Design theories and reasoning are usually discussed for products and services, but one could consider the organization, its resources and routines as concept-enabling-knowledge for design. So, the key requirement of the model is to avoid black-boxing generative processes, as we have seen they expand onto several management dimensions. We should then put the emphasis on potential organization design fixation that are not naturally part of the engineering design practice, nor traditional project management. These are usually discussed in change (project) management and organizational change but would probably benefit from richer synergies if embedded in actual project management (Pollack 2017; Hornstein 2015).
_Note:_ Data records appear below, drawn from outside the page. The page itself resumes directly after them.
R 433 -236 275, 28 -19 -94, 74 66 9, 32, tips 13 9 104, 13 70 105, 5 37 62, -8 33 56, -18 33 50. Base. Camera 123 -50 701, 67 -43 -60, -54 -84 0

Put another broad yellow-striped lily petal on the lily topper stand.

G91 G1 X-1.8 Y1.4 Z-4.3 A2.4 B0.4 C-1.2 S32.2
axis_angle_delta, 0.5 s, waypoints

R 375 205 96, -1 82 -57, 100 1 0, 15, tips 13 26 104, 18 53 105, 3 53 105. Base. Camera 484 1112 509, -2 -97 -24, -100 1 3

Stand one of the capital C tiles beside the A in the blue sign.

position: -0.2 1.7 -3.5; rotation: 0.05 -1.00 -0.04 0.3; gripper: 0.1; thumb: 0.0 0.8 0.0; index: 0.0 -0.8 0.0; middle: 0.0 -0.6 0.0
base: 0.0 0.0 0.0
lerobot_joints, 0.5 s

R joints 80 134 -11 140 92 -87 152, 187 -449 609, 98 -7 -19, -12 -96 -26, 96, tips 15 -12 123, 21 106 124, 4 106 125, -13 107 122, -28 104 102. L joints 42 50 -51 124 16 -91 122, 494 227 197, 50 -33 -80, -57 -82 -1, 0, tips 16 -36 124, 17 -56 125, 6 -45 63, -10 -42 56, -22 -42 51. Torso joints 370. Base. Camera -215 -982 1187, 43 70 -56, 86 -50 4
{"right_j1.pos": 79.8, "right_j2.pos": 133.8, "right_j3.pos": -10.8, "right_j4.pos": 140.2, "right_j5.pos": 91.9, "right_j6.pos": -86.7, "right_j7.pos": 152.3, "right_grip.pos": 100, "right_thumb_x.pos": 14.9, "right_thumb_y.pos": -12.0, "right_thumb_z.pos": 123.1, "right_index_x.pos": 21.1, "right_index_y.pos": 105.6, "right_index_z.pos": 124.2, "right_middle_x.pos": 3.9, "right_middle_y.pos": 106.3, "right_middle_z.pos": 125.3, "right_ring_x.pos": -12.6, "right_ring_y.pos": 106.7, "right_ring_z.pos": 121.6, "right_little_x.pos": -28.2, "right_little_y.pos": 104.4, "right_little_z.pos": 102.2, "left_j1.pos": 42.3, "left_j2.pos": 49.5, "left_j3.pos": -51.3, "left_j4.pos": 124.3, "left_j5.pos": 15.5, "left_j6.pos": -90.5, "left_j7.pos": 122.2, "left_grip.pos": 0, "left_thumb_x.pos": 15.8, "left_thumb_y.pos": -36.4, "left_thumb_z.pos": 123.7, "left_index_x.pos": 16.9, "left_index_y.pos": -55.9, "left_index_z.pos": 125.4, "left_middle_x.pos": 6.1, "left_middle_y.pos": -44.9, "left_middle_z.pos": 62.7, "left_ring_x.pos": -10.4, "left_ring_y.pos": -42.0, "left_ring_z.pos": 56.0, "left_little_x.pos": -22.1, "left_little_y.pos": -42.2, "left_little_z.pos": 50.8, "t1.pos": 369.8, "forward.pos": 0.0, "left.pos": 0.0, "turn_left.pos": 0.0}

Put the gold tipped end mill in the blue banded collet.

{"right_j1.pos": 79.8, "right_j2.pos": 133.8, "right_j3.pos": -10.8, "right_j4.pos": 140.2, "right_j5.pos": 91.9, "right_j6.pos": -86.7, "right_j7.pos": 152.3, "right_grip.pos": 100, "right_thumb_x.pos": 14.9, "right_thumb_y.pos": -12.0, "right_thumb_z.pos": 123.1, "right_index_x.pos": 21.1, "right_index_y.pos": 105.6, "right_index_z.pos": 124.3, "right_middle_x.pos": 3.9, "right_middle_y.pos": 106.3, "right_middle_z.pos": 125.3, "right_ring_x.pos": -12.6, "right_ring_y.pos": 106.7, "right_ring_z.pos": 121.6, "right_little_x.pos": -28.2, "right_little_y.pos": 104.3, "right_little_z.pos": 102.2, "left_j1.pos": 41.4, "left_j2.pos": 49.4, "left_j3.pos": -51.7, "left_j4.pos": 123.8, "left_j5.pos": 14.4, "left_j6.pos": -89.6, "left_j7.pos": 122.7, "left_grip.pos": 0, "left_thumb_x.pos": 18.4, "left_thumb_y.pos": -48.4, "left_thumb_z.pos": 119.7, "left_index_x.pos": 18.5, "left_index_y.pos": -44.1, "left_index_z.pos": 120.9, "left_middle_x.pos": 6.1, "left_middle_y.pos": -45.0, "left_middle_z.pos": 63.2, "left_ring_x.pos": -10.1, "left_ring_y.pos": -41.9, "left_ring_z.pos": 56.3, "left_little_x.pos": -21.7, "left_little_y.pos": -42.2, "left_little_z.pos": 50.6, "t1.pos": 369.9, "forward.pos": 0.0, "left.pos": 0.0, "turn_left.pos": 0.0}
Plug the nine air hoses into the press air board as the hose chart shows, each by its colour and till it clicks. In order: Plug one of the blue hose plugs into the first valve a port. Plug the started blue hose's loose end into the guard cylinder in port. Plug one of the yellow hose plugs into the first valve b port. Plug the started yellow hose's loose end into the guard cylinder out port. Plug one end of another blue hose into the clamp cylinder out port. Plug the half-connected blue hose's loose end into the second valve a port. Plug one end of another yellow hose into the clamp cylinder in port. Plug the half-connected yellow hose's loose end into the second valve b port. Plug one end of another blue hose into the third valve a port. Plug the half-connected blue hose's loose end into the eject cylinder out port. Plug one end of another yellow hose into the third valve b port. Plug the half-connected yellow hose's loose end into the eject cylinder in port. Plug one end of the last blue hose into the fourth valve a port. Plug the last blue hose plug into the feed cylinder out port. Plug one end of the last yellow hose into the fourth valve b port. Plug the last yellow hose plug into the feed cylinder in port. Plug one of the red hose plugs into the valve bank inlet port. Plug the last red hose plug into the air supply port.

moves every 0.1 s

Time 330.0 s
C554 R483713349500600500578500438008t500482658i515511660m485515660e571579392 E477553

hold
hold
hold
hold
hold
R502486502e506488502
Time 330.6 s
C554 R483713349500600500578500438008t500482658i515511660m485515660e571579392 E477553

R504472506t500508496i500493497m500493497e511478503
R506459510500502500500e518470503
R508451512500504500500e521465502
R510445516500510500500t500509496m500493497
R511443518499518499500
Consequently, our model of mutual conditioning between exploration and exploitation should also aim at managing an organizational metabolism necessary to sustain organization re-design as a necessary condition supporting the innovation potential of attraction of - so far black-boxed - generative processes in exploration project management.
Chapter synthesis
Thanks to the previous chapter, we were able to identify literature models’ weaknesses and several hints given by the case studies. The synthesis of results reveals, through tracking of generative processes in projects trajectories, that there is in fact a conditioning managed or left uncontrolled between exploration and exploitation.
First, we propose to return to the micro-foundations of organizational ambidexterity as generative processes interfere with several management dimensions depending on their generativity. Some are indeed more or less fixated by exploitation constraints, and some are actually actively used to generate concepts. Therefore, focusing on the model of action, decision-making and generative processes would be a means to specify how managers, individual and (silent) designers should interact with such constraints to manage the generativity of their practice embedded in projects.
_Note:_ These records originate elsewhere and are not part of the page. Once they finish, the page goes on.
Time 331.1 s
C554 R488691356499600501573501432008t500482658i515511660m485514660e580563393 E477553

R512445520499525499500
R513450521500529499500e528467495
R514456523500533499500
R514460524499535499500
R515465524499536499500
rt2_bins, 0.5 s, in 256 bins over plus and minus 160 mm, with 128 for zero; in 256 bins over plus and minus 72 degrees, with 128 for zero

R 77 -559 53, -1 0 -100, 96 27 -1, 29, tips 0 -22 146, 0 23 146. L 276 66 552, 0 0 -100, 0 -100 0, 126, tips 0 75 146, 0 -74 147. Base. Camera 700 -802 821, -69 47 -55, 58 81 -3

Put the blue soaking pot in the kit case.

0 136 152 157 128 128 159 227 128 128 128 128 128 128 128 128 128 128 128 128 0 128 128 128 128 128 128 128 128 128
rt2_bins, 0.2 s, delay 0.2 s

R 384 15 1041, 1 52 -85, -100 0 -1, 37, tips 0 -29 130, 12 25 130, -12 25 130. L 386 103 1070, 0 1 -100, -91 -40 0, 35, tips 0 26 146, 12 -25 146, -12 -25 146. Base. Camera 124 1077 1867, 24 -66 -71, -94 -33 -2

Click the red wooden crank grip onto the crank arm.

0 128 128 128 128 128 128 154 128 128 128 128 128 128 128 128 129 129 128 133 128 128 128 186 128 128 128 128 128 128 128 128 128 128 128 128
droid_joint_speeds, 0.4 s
Second, the case studies results encourage to focus on the dynamics of the mirroring hypothesis, as the generative processes may challenge to some extent interdependencies that can be catastrophic to exploration value and subsequent exploitation. Radical innovation fostered by generative processes may indeed be fixated by organization design, thus winking at bringing organization design as concept enabling knowledge supporting product design practices. Change management could be then brought at the level of product project management and the underlying generative mechanisms.
Finally, we have a requirements baseline to continue our journey to design a model of mutual conditioning between exploration and exploitation. We have new grounds extending the studied literature models and reconnecting ambidexterity with its behavioural foundations at the light of the teachings of design theory and thinking.